Pangolins are solitary and primarily active at night, which makes this sighing extra special. Most live on the ground, but some, like the black-bellied pangolin, also climb trees.

They are generally the size of a house cat, but grow to more than a metre long. Their scales are made of keratin, the same material found in human fingernails.

When pangolins feel threatened or stressed, they curl up into a ball, like an armadillo. They can also release a stinky fluid from a gland located at the base of their tails, which acts as a defence mechanism. Luckily this particular one was very calm and relaxed, which made our sighting extra unique and memorable.

Daily Life of the Endangered Pangolin

Like anteaters, pangolins have long snouts and even longer tongues, which they use to lap up ants and termites they excavate from mounds with their powerful front claws. Interestingly, they can close their ears and noses to keep pesky ants out while they’re feasting away!
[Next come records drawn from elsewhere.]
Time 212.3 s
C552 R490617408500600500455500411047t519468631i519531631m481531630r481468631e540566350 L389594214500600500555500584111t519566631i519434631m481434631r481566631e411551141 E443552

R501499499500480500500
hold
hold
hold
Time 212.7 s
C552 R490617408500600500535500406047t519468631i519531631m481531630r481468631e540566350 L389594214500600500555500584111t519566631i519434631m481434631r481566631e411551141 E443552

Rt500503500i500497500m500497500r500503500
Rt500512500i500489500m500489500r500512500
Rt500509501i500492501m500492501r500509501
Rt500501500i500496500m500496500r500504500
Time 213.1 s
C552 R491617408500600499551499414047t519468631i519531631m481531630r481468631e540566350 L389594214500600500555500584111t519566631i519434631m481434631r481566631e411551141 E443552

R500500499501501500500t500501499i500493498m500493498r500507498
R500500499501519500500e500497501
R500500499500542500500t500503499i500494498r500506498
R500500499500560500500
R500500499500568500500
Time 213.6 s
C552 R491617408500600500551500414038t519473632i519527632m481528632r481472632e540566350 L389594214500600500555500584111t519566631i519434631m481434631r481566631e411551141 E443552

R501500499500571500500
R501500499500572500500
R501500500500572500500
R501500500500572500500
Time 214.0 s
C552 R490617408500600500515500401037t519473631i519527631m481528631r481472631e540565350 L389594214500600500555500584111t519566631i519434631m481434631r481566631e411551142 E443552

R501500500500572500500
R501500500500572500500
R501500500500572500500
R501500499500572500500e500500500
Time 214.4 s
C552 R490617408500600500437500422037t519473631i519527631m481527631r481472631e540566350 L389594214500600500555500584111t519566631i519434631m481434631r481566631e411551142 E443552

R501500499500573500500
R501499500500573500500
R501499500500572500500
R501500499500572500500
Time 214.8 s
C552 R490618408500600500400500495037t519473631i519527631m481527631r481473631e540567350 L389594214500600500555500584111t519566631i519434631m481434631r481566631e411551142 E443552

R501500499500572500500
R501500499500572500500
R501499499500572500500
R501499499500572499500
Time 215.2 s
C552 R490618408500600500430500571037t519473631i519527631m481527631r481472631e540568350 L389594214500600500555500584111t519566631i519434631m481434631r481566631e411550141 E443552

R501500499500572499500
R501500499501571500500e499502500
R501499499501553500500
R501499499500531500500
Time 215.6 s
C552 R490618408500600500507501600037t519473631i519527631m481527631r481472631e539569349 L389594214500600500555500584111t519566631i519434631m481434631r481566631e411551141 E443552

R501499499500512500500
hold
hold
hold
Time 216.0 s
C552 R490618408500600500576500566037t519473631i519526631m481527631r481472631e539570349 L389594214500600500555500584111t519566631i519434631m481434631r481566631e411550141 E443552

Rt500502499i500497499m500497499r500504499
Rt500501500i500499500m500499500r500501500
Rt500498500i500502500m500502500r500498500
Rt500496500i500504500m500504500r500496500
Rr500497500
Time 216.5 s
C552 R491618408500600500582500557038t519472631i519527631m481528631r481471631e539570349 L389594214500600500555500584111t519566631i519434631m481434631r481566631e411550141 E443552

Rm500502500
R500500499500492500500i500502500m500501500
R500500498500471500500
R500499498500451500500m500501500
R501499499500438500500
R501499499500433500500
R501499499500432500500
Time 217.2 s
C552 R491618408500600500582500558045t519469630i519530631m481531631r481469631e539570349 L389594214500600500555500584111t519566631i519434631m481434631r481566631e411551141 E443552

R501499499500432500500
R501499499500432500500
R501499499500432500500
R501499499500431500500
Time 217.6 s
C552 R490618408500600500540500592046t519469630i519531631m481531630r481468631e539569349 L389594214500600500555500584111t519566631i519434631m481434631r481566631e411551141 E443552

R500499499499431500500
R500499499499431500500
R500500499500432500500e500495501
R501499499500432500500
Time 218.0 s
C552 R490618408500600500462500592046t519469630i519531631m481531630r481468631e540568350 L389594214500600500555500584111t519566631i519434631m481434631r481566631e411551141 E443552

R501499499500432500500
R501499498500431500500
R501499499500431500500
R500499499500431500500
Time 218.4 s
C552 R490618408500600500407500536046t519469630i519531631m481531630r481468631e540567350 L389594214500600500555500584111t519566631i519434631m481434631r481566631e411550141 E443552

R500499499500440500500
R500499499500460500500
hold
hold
Although they look and act like anteaters and armadillos, pangolins are more closely related to bears, cats, and dogs!

The only time pangolins spend time together is when they mate and bear young. Some pangolin fathers will stay in the den until the single offspring is independent. Babies, or pangopups, are born with soft scales that harden after two days, but they will ride on their mothers’ tails until they’re weaned at about three months.